Separate AI's role. Use an AI assistant to write reliable, deterministic code for structuring data (e.g., pulling Slack messages via API). Then, apply a live AI model only for the subjective task, like categorizing message urgency. This hybrid approach creates a more robust and controllable system.
Simply giving an AI agent thousands of tools is counterproductive. The real value lies in an 'agentic tool execution layer' that provides just-in-time discovery and managed execution to prevent the agent from getting overwhelmed by its options.
When selecting new software, the primary evaluation criteria should be its potential for integration with AI agents. Look first for a Command Line Interface (CLI), then a platform connection like an MCP, and finally, a robust API. This prioritizes automation capability over user-facing features.

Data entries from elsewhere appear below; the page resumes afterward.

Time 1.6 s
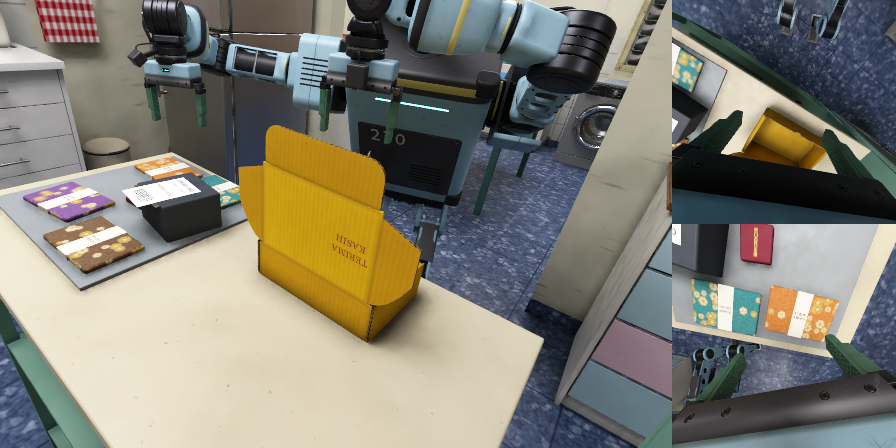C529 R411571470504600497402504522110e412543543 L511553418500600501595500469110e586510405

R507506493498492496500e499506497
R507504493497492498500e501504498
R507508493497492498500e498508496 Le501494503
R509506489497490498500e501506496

To make AI tools like Warp more reliable, Marco Casalaina creates explicit rules (e.g., "remind me to activate owner access") and connects the agent to documentation servers. This pre-loading of context and constraints prevents common failures and improves the agent's performance on complex tasks, moving beyond simple prompting.
A harness isn't necessarily another AI layer. It's often deterministic code that wraps an AI agent to enforce a specific, repeatable workflow. This 'micromanagement' approach ensures consistency and efficiency for specialized tasks, which general-purpose AI tools lack.
Exposing a full API via the Model Context Protocol (MCP) overwhelms an LLM's context window and reasoning. This forces developers to abandon exposing their entire service and instead manually craft a few highly specific tools, limiting the AI's capabilities and defeating the "do anything" vision of agents.